12. The method of claim 11, wherein the computer is configured to use a sliding window approach to generate pseudo-real-time estimates for both training and testing the machine learning algorithm.

13. The method of claim 12, wherein the step of estimating further comprises:

representing the linear acceleration and angular velocity data from each of the first and second leg IMUs and the torso IMU as a separate two-dimensional (2D) array;

stacking the 2D arrays across a third channel dimension; and

feeding small windowed segments of time-series data generated during the sliding window approach into the trained machine learning algorithm.

14. The method of claim 12, wherein, during testing, the sliding window approach comprises shifting the window by a number of samples S that overlaps with a previous window or windows.

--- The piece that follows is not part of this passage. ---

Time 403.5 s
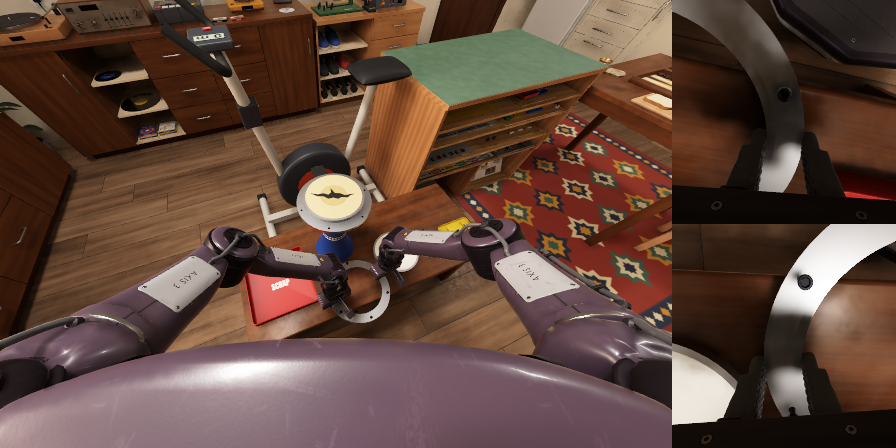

15. The method of claim 14, wherein the training step is performed with a dataset that includes ground truth data from a GNSS receiver worn by a training pedestrian during training walks/runs, wherein the training pedestrian also wears the torso, first leg, and second leg IMUs during the training walks/runs.

16. A computer-implemented method for training a machine learning model to determine a given pedestrian's position and velocity with respect to a ground surface comprising:

collecting a set of ground truth velocity and positioning data from GNSS receivers worn by pedestrians traversing different types of terrains;

collecting IMU data from IMUs mounted to each pedestrian's legs and torso, wherein the IMU data is time-correlated to the ground truth velocity and positioning data;

training a separate machine learning model for each of the IMUs mounted to the pedestrian by:

using a stochastic gradient descent method based on adaptive estimation of first-order and second-order moments, such as an Adam optimizer, to perform convolutions using windows over segments of the IMU data to discover common features within the IMU data;

wherein each window over a segment of time-series IMU data corresponding to a given IMU constitutes a single batch that is fed into the machine learning model corresponding to the given IMU, and wherein each batch consists of a 2D array consisting of three axes of IMU data from the given IMU over a time axis stacked across a third channel dimension;

wherein, each machine learning model is configured to produce a velocity prediction;

generating a final velocity value by determining, with the computer, a weighted average of the velocity predictions from machine learning models; and

using, with the computer, a navigation filter to estimate the given pedestrian's position and velocity with respect to the ground surface based only on the final velocity value and a known starting position.

17. The method of claim 16, further comprising:

allowing a user to set a number of convolutional layer blocks (Conv-Block Layers), wherein each Conv-Block Layer comprises a Conv2D, LeakyRelu activation, Dropout, MaxPooling2D, and BatchNormalization layer; and

allowing a user to alter Filter Multiplier value that determines a number of filters used per Conv-Block Layer.

18. The method of claim 17, wherein each Conv-Block Layer uses a LeakyReLU activation function after a Conv2D layer.

19. The method of claim 18, further comprising using linear activation for Dense Layers to allow negative values for each velocity prediction, representing negative velocities (such as the given pedestrian moving backwards).

20. The method of claim 19, wherein the final velocity value is a weighted average of the velocity predictions from all the machine learning models, and each velocity prediction is weighted equally.